One of the most difficult challenges of such transplants is the problem of GVHD, a complication in which the new donor immune system recognizes the patients tissues as "foreign" and attacks them. Severe GVHD can be fatal to the patient. To minimize that complication, doctors have sought to use donors whose immune cells most closely matched those of the patient. Unfortunately, finding identically matched donors is difficult. Using stem cells from the patient’s siblings or other close family members is the best option, but these donors are usually only half-matched.


Half-matched stem cell transplants are now common as treatments to reduce GVHD have improved to make the treatment safer and less arduous. The research into reducing GVHD has been the focus of a team led by John DiPersio, MD, PhD of the Siteman Cancer Center at Washington University.


The Phase I trial involved 42 patients diagnosed with acute myeloid leukemia, acute lymphoblastic leukemia or myelodysplastic syndrome at high risk of GVHD. All were treated with the new drug itacitinib before stem cell transplantation and four to six months after transplant. After six months, none of the 42 patients had developed severe GVHD. That compared to historical data showing a 10% to 15% rate of severe GVHD for such patients.


After one year, 89% of patients had experienced no chronic GVHD, and 80% survived, compared to a historical average of 60% to 80% overall survival.

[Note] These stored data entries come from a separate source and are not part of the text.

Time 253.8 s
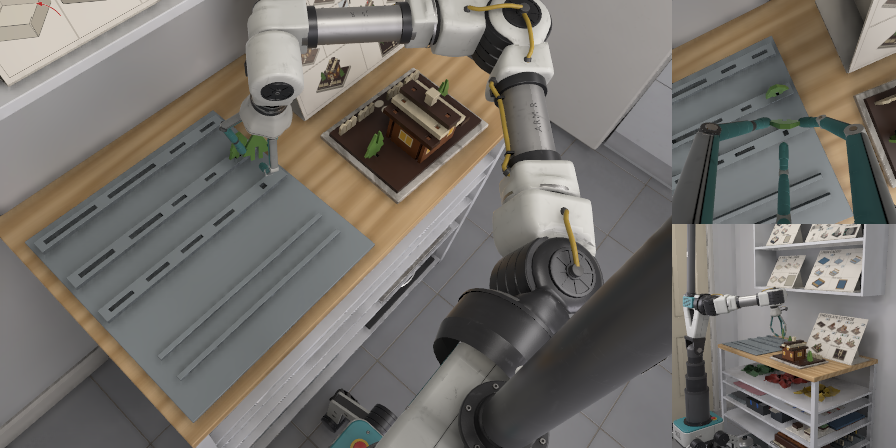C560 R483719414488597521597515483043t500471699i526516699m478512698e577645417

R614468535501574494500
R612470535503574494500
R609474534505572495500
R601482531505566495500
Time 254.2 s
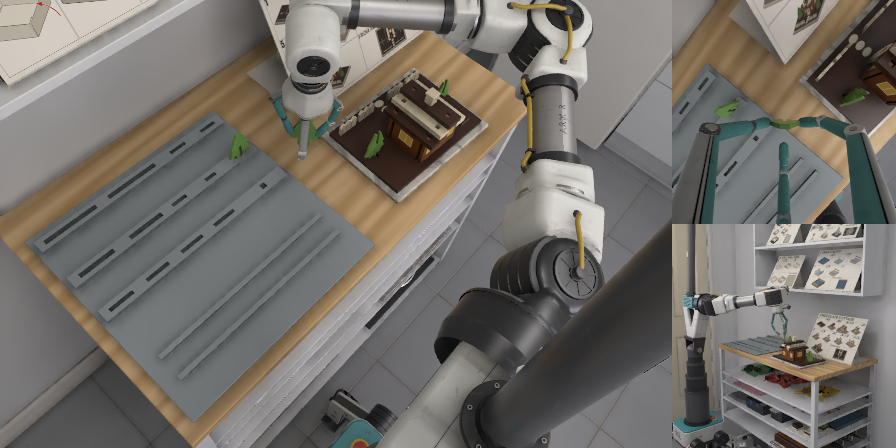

“We saw no severe GvHD, and the rates of relapse were lower than expected in these high-risk patients," DiPersio said in a press release. "Low GvHD rates and low relapse resulted in very encouraging survival for the patients in this study. These early results are compelling, and we hope to conduct a bigger randomized controlled clinical trial to be able to evaluate efficacy.”


Itacitinib is one of a class of new drugs called JAK inhibitors used to reduce GVHD. Some of these drugs have already been FDA approved for treatment of GVHD after stem cell transplants. Itacitinib is the first such drug being tested to prevent GVHD.